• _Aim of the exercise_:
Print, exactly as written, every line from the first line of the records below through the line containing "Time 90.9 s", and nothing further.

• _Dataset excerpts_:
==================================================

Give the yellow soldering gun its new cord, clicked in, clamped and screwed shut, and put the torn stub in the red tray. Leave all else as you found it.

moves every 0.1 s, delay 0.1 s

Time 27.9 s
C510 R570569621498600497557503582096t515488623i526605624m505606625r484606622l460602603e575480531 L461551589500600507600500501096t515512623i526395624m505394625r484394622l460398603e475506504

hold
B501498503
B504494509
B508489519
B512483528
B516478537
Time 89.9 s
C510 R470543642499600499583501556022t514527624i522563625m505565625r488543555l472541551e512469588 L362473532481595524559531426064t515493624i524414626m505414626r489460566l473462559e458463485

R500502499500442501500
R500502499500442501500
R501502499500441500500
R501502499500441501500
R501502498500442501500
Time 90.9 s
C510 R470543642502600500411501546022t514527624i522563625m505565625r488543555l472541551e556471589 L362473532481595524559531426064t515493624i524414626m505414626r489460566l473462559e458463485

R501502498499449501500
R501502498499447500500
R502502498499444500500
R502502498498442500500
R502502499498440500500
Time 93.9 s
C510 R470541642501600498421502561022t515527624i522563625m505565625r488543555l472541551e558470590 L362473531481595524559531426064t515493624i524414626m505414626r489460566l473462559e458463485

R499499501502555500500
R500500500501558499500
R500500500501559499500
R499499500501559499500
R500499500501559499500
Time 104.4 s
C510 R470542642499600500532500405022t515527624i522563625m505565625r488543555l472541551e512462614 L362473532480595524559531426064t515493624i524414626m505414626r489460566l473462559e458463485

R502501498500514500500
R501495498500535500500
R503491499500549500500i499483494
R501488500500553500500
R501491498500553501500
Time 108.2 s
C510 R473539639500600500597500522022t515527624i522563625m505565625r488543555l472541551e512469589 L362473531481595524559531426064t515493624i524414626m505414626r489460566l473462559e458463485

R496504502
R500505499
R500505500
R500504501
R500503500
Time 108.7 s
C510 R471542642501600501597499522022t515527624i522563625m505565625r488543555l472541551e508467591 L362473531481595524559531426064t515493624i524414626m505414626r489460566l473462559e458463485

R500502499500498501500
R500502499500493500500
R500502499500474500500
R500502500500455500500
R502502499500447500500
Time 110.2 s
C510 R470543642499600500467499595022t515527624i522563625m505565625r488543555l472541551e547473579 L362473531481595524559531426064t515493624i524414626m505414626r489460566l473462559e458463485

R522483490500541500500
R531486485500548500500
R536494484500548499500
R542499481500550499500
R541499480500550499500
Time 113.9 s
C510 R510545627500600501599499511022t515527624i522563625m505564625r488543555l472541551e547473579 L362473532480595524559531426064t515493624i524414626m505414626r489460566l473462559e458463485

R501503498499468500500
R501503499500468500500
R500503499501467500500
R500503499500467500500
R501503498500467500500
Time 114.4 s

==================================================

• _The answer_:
Give the yellow soldering gun its new cord, clicked in, clamped and screwed shut, and put the torn stub in the red tray. Leave all else as you found it.

moves every 0.1 s, delay 0.1 s

Time 27.9 s
C510 R570569621498600497557503582096t515488623i526605624m505606625r484606622l460602603e575480531 L461551589500600507600500501096t515512623i526395624m505394625r484394622l460398603e475506504

hold
B501498503
B504494509
B508489519
B512483528
B516478537
Time 89.9 s
C510 R470543642499600499583501556022t514527624i522563625m505565625r488543555l472541551e512469588 L362473532481595524559531426064t515493624i524414626m505414626r489460566l473462559e458463485

R500502499500442501500
R500502499500442501500
R501502499500441500500
R501502499500441501500
R501502498500442501500
Time 90.9 s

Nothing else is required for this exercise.